The tribe had ninety-four people, excluding Myles, and stick bugs were roughly the size of a large dog, so, unsurprisingly, the meat (if one could call the gooey thing he was served, meat) didn’t go very far.

They would need to go hunting again. Soon.

That would come later though; for now Myles was telling a story.

It was to the whole tribe (no alone time with Atakarr for now, unfortunately), and while Myles didn’t really mind it, especially with the [Storyteller] skill making him sound more like Morgan Freeman with each successive level, the kinds of questions he often got asked tended to make him an interesting mix of weary and frustrated.

“So the robot went back in time to kill her because her son would be the leader of the resistance?” Someone, a girl, asked, interrupting Myles mid-sentence.

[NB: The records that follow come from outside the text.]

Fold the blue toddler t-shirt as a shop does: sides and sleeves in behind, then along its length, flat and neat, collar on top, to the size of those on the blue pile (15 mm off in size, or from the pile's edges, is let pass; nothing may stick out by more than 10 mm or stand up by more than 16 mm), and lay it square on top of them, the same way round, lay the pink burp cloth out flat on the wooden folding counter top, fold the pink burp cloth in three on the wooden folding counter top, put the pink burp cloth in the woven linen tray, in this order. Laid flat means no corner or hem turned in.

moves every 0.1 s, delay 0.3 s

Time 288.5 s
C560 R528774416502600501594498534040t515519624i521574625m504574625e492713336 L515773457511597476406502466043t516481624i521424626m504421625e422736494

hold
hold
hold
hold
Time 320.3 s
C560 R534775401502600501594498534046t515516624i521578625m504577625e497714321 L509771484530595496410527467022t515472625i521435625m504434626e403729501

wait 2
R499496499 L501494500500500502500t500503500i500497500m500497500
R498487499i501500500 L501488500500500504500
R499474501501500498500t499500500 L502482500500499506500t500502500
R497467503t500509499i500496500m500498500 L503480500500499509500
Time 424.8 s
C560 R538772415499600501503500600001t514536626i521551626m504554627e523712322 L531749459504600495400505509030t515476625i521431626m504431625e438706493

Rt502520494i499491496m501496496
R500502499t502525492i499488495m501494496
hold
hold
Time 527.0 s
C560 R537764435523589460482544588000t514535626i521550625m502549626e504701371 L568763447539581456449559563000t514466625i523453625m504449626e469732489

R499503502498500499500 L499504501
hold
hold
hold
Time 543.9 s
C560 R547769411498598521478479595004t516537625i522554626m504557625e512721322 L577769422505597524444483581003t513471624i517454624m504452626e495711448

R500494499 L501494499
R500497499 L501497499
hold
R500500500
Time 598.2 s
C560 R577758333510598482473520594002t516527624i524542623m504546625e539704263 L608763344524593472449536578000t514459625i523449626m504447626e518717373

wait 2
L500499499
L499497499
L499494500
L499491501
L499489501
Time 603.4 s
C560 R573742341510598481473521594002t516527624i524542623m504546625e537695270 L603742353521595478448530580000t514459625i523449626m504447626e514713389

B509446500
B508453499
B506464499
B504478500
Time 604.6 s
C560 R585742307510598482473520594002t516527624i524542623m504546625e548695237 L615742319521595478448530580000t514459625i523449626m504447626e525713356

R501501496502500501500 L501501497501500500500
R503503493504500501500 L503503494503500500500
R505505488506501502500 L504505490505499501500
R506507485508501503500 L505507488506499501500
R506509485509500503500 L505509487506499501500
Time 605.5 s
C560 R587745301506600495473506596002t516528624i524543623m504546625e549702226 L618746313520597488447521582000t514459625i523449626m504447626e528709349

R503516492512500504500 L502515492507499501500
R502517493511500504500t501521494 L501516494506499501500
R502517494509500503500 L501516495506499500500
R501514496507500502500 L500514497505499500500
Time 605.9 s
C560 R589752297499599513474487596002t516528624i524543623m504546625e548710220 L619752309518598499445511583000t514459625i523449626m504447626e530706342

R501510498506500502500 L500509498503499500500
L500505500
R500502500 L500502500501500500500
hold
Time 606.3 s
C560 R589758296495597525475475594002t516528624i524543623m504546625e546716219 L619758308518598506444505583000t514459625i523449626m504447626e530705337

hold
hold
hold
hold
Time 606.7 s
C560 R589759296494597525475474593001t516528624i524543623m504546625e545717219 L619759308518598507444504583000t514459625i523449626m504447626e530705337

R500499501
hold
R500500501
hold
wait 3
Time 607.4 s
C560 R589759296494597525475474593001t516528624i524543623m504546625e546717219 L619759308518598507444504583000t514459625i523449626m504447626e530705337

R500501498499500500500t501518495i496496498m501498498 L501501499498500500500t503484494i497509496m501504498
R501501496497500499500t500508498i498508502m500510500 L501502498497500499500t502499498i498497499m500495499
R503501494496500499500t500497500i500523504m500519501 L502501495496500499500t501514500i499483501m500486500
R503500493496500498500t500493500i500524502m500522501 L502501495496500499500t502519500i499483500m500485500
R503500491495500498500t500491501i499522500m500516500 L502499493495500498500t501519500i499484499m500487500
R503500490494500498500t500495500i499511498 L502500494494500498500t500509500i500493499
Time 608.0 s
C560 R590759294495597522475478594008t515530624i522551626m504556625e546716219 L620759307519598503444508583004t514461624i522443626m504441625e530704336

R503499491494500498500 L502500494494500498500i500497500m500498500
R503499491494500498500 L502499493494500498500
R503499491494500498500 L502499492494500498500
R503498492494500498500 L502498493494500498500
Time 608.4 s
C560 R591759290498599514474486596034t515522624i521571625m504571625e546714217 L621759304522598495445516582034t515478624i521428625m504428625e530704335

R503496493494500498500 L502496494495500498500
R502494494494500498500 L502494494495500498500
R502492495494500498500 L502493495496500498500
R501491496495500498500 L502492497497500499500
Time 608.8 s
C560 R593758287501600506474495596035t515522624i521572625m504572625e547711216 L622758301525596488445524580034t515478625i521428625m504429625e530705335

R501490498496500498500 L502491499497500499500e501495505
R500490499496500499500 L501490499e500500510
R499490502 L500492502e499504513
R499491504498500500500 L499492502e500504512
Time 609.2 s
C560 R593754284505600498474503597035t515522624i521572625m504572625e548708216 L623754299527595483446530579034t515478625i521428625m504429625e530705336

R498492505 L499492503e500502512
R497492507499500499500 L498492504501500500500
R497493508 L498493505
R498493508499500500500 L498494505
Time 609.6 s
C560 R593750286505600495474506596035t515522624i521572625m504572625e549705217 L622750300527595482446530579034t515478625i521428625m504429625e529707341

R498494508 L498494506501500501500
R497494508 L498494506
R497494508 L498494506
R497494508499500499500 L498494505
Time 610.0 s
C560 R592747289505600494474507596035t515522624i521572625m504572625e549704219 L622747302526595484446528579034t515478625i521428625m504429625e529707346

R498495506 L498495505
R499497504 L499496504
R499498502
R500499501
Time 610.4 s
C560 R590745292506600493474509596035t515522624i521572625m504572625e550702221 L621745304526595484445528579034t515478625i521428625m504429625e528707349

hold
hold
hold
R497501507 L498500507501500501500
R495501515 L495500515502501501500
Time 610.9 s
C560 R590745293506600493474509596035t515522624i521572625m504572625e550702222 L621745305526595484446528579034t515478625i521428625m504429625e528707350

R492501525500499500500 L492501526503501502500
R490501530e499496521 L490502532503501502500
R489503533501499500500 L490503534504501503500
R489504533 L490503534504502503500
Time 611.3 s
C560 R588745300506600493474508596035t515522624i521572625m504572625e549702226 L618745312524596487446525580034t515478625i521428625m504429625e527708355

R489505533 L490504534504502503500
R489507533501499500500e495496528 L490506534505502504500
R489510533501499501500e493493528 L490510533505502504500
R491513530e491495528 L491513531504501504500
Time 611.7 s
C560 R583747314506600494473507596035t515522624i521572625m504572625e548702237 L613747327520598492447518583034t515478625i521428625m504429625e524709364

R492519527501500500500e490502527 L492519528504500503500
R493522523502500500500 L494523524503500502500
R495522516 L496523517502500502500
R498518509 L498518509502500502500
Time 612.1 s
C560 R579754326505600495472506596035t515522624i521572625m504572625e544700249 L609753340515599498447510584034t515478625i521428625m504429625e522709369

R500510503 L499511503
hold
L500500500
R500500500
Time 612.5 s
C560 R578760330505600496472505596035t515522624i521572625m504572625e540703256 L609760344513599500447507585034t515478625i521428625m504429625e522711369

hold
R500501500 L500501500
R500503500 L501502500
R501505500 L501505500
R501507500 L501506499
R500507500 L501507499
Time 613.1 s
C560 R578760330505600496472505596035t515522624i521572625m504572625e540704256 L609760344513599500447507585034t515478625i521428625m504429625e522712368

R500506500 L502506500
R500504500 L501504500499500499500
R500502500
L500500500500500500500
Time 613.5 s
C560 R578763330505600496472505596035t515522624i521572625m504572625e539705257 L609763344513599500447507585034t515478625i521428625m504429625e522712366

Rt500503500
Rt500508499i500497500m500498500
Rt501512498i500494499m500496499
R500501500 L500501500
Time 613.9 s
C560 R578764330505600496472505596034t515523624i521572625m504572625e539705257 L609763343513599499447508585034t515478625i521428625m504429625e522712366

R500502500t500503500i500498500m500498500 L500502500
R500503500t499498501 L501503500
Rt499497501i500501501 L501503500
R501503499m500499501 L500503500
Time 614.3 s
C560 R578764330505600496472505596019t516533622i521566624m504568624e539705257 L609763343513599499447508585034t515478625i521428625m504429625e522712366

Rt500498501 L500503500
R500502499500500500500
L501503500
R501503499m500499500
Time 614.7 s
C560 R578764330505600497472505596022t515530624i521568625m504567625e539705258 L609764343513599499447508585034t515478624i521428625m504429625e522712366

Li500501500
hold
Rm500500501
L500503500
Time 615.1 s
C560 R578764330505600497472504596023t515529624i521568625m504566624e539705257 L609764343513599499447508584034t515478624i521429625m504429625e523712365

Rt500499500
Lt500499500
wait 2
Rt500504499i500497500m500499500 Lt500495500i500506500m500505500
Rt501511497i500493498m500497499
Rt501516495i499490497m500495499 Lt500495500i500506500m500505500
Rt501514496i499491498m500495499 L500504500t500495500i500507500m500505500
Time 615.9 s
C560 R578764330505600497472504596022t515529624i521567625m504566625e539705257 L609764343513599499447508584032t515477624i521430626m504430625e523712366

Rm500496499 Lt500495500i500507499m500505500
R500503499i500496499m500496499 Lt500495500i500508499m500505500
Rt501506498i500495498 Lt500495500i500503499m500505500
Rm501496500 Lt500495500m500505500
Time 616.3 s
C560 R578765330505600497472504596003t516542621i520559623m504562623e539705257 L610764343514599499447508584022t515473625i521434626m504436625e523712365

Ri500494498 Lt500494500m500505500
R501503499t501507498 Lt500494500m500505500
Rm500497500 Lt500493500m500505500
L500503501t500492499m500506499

It had taken Myles almost thirty minutes to sufficiently explain time travel, and another forty-five to cover robots, and now this.

“Uh, yeah, pretty much,” he said. At least he thought that was why the terminator was sent back anyway. Myles couldn’t really recall the plot of the movie all that well, so the story he was telling was maybe two parts recollection and one part imagination.

“Why didn’t he just go back to before she was born and kill her mother instead?” The same girl asked.

“It doesn’t matter when the robot goes back to,” Myles said, “the resistance would just send a protector too.”

The girl rolled her eyes. “Yes, but the protector couldn’t be John’s father if his mother wasn’t even alive yet,” she said in a tone of voice that screamed ‘duh’.

“What I don’t get,” another person said, “is why all the robots didn’t just go back to before the resistance was formed.”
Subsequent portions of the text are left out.